Some of the more independent minded central bank governors believe that their primary objective is stabilisation of prices and have shown an obstinate unwillingness to change. The mid-term review of the economy paints a relatively rosy picture. The Kharif crop may be comparable to last year, momentum in industrial production may sustain and GDP growth for 1999-2000 may be in the 6 to 6.5% range. Inflation is also predicted at below previous year's 4.8%. Unfortunately, these forecasts look optimistic. Government finances too pose an increased risk. Both the revenue deficit and fiscal deficit are running far in excess of the budgeted estimates. The credit policy gives appropriate warnings and points out the difficulty posed to effective debt management on account of uncertainties associated with the "timing or the size of government borrowings in the primary market". These caveats have been to no avail in the past.

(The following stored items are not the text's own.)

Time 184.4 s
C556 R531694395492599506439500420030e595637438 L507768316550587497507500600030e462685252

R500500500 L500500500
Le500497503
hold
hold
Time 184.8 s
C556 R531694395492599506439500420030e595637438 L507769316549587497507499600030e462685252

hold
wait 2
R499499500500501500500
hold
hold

It would be unfortunate if in the second half of the current year too, the increased liquidity provided by RBI helps to finance only the centre's debt and the corporate sector is left abegging. The RBI also continues to overlook forex markets. In its attempt to "maintain orderly conditions in the foreign exchange markets" and "curb destabilising and self fulfilling speculative activities", it decided to do nothing. There was no rollback of last year's measures. At the least, market participants expected that they would be allowed to hedge anticipated exposures. RBI's approach in this regard cannot be commended. If India is looking to attract $10 billion of foreign capital per year; it cannot be on the basis of an illiquid, controlled foreign exchange market. The domestic money markets too cannot develop in isolation.

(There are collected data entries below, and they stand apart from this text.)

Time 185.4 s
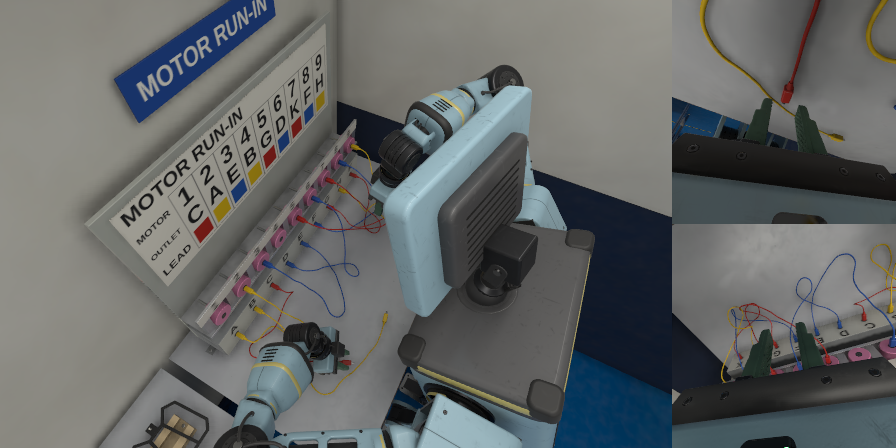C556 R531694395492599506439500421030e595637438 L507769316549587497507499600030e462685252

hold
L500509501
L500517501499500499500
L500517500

There have to be steps outlined for their integration and concurrent development. Another anomaly desperate for correction is structure of interest rates in the domestic economy. The RBIgovernor enumerated some of the "structural and other constraints" faced by banks. Among these are interest rates on contractual savings--including PPF and NSS--high costs of bank deposits and tax arbitrage in relation to mutual fund units.

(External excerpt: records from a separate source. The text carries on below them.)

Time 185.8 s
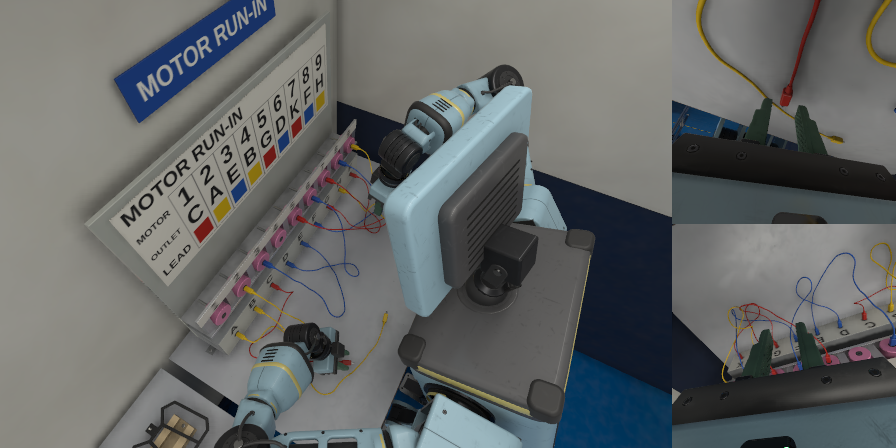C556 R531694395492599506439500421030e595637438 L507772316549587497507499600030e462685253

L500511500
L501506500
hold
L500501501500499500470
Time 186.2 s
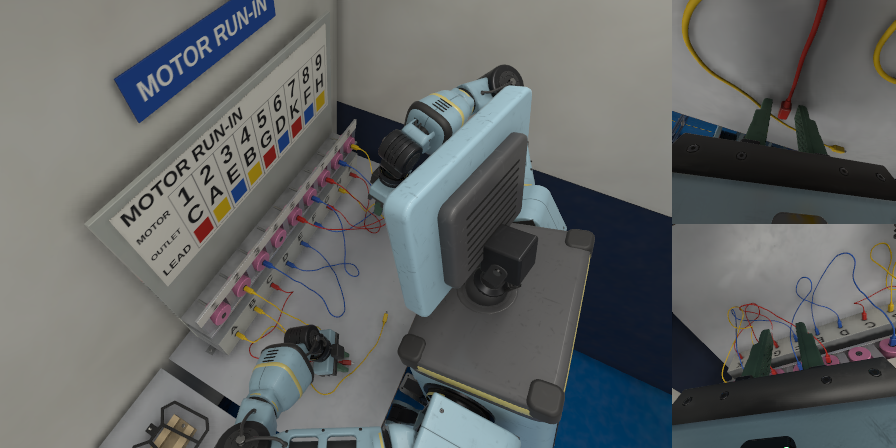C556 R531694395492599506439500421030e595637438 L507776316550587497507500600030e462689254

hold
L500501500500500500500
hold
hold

Removing these constraints was outlined as an "important policy priority" for all, but the changes announced for Money Market Mutual Funds (MMMF) without concomitant changes for the banking sector have only exacerbated the situation. Unless something is done to rationalise and link interest raes in the economy, monetary policies will at best have an unpredictable impact. As already considered probable, increase in bank liquidity following the credit policy is unlikely to be passed on to corporate borrowers in the form of a lower Prime Lending Rate (PLR). The markets have largely been unaffected by the policy.

Forward premiums eased by 20-25 basis points and gilts firmed up by a few paise. In this, the market has matured. A knee jerk reaction to policy announcements is never welcome, since it indicates unexpected developments. The RBI has also shown a heartening trend towards greater transparency by announcing "its policy preference for softening of interest rates". If the government does not mess up its act, this could convert to reality.

The author is head, treasury marketing with a leading foreign bank. The views expressed here are his own and not that of the organisation.